Water interaction and transport through nanochannels of two-dimensional (2D) nanomaterials hold great promises in several applications including separation, energy harvesting and drug delivery. However, the fundamental underpinning of the electronic phenomena at the interface of such systems is poorly understood. Inspired by recent experiments, herein, we focus on water/heavy water in boron nitride (BN) nanochannels - as a model system - and report a series of ab initio based density functional theory (DFT) calculations on correlating the stability of adsorption and interfacial properties, decoding various synergies in the complex interfacial interactions of water encapsulated in BN nanocapillaries. We provide a comparison of phonon vibrational modes of water and heavy water (D2O) captured in bilayer BN (BLBN) to compare their mobility and group speed as a key factor for separation mechanisms. This finding, combined with the fundamental insights into the nature of the interfacial properties, provides key hypotheses for the design of nanochannels.
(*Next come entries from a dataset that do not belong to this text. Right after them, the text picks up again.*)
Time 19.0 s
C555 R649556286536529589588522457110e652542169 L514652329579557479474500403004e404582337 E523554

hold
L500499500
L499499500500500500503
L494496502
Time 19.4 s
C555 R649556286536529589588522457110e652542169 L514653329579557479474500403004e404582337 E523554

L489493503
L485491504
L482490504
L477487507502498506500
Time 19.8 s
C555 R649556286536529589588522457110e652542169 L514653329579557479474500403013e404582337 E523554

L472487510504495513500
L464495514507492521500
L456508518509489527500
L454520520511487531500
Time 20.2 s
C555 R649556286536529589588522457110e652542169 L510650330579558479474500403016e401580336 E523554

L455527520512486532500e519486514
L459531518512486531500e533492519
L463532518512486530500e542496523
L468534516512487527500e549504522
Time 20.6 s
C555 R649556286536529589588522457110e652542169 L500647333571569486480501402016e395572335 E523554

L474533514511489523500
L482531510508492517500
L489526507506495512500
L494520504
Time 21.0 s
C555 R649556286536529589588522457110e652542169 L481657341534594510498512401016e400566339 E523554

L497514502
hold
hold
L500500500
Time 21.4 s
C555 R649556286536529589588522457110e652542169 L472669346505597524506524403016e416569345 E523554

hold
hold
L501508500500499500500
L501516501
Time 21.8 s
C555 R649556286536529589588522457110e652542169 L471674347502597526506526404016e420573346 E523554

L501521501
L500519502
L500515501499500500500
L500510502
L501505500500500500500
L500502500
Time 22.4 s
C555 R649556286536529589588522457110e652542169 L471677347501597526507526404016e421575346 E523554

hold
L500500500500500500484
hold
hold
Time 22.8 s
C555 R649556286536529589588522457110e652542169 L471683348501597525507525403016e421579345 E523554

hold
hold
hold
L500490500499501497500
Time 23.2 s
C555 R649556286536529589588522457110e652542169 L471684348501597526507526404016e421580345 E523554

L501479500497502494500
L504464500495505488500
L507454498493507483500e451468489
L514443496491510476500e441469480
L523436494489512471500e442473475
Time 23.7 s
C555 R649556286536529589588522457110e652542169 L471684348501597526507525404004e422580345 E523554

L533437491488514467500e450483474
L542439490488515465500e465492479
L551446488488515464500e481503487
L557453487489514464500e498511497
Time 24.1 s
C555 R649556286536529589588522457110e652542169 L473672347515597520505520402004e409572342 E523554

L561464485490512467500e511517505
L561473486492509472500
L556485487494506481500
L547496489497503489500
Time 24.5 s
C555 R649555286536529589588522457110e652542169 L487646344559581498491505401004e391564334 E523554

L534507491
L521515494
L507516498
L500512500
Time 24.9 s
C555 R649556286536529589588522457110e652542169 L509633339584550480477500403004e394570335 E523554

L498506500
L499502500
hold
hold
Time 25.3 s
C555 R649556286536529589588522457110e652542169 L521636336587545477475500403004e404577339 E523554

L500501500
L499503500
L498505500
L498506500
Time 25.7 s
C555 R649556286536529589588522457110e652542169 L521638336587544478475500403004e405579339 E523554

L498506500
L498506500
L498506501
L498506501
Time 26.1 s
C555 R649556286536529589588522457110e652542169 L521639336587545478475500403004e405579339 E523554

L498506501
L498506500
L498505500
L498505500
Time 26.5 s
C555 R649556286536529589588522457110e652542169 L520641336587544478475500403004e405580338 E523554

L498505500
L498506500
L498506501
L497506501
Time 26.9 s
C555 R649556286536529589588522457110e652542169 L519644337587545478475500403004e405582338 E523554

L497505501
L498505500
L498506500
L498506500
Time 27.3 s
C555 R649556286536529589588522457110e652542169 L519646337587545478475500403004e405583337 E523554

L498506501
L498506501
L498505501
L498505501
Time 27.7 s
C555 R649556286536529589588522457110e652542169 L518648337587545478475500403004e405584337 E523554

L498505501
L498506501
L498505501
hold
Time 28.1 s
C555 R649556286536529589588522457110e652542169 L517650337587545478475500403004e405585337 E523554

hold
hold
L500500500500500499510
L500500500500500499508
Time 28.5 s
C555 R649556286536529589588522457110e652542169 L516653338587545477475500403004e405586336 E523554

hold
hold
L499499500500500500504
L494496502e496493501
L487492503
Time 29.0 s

Tunable, Multifunctional Ceramic Composites via Intercalation of Fused Graphene Boron Nitride Nanosheets.

Ternary two-dimensional (2D) materials such as fused graphene-boron nitride (GBN) nanosheets exhibit attractive physical and tunable properties far beyond their parent structures. Although these features impart several multifunctional properties in various matrices, a fundamental understanding on the nature of the interfacial interactions of these ternary 2D materials with host matrices and the role of their individual components has been elusive. Herein, we focus on intercalated GBN/ceramic composites as a model system and perform a series of density functional theory calculations to fill this knowledge gap. Propelled by more polarity and negative Gibbs free energy, our results demonstrate that GBN is more water-soluble than graphene and hexagonal boron nitride (h-BN), making it a preferred choice for slurry preparation and resultant intercalations. Further, a chief attribute of the intercalated GBN/ceramic is the formation of covalent C-O and B-O bonds between the two structures, changing the hybridization of GBN from sp2 to sp3. This change, combined with the electron release in the vicinity of the interfacial regions, leads to several nonintuitive mechanical and electrical alterations of the composite such as exhibiting higher young's modulus, strength, and ductility as well as sharp decline in the band gap. As a limiting case, though both tobermorite ceramic and h-BN are wide band gap materials, their intercalated composite becomes a p-type semiconductor, contrary to intuition. These multifunctional features, along with our fundamental electronic descriptions of the origin of property change, provide key guidelines for synthesizing next generation of multifunctional bilayer ceramics with remarkable properties on demand.

Intercalated Hexagonal Boron Nitride/Silicates as Bilayer Multifunctional Ceramics.

By performing an extensive 150+ first-principles calculations, this work demonstrates how the exotic properties of emerging 2D hBN nanosheets (e.g., ultrahigh surface area, high mechanical and thermal tolerance) can be coupled strategically (via exfoliation and geometrical compatibility) with the lamellar nanostructure of calcium-silicate crystals to introduce "reinforcement" at the basal plane of materials, i.e., the smallest possible scale. Probing mechanical properties show significant enhancement in strength, toughest, stiffness and strain, providing key guidelines to intercalate a suite of emerging 2D materials in ceramics for the bottom-up design and fabrication of ultrahigh performance and multifunctional ceramic composites.